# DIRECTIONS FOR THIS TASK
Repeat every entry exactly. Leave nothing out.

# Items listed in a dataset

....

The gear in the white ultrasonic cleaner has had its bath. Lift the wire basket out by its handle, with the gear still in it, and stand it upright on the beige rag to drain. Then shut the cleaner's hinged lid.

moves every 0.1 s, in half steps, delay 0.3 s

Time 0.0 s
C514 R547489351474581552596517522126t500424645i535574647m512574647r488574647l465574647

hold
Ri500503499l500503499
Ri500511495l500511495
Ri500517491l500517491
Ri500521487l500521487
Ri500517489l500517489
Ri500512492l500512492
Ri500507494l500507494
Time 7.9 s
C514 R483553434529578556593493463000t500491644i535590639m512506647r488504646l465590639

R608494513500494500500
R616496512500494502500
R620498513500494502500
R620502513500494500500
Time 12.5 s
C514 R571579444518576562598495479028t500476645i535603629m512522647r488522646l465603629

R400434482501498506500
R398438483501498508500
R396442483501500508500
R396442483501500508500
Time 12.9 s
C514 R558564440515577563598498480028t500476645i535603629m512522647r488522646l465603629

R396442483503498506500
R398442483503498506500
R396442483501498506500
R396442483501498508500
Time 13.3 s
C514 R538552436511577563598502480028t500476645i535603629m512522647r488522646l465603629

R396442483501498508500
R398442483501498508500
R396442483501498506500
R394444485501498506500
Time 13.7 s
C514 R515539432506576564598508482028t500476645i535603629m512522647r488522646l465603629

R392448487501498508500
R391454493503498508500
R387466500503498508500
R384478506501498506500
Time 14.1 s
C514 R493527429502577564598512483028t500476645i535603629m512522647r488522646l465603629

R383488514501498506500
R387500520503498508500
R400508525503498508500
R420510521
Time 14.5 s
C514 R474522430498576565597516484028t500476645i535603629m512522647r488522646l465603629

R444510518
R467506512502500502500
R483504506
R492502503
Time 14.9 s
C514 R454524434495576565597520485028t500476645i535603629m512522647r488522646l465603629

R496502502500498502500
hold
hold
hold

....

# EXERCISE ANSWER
The gear in the white ultrasonic cleaner has had its bath. Lift the wire basket out by its handle, with the gear still in it, and stand it upright on the beige rag to drain. Then shut the cleaner's hinged lid.

moves every 0.1 s, in half steps, delay 0.3 s

Time 0.0 s
C514 R547489351474581552596517522126t500424645i535574647m512574647r488574647l465574647

hold
Ri500503499l500503499
Ri500511495l500511495
Ri500517491l500517491
Ri500521487l500521487
Ri500517489l500517489
Ri500512492l500512492
Ri500507494l500507494
Time 7.9 s
C514 R483553434529578556593493463000t500491644i535590639m512506647r488504646l465590639

R608494513500494500500
R616496512500494502500
R620498513500494502500
R620502513500494500500
Time 12.5 s
C514 R571579444518576562598495479028t500476645i535603629m512522647r488522646l465603629

R400434482501498506500
R398438483501498508500
R396442483501500508500
R396442483501500508500
Time 12.9 s
C514 R558564440515577563598498480028t500476645i535603629m512522647r488522646l465603629

R396442483503498506500
R398442483503498506500
R396442483501498506500
R396442483501498508500
Time 13.3 s
C514 R538552436511577563598502480028t500476645i535603629m512522647r488522646l465603629

R396442483501498508500
R398442483501498508500
R396442483501498506500
R394444485501498506500
Time 13.7 s
C514 R515539432506576564598508482028t500476645i535603629m512522647r488522646l465603629

R392448487501498508500
R391454493503498508500
R387466500503498508500
R384478506501498506500
Time 14.1 s
C514 R493527429502577564598512483028t500476645i535603629m512522647r488522646l465603629

R383488514501498506500
R387500520503498508500
R400508525503498508500
R420510521
Time 14.5 s
C514 R474522430498576565597516484028t500476645i535603629m512522647r488522646l465603629

R444510518
R467506512502500502500
R483504506
R492502503
Time 14.9 s
C514 R454524434495576565597520485028t500476645i535603629m512522647r488522646l465603629

R496502502500498502500
hold
hold
hold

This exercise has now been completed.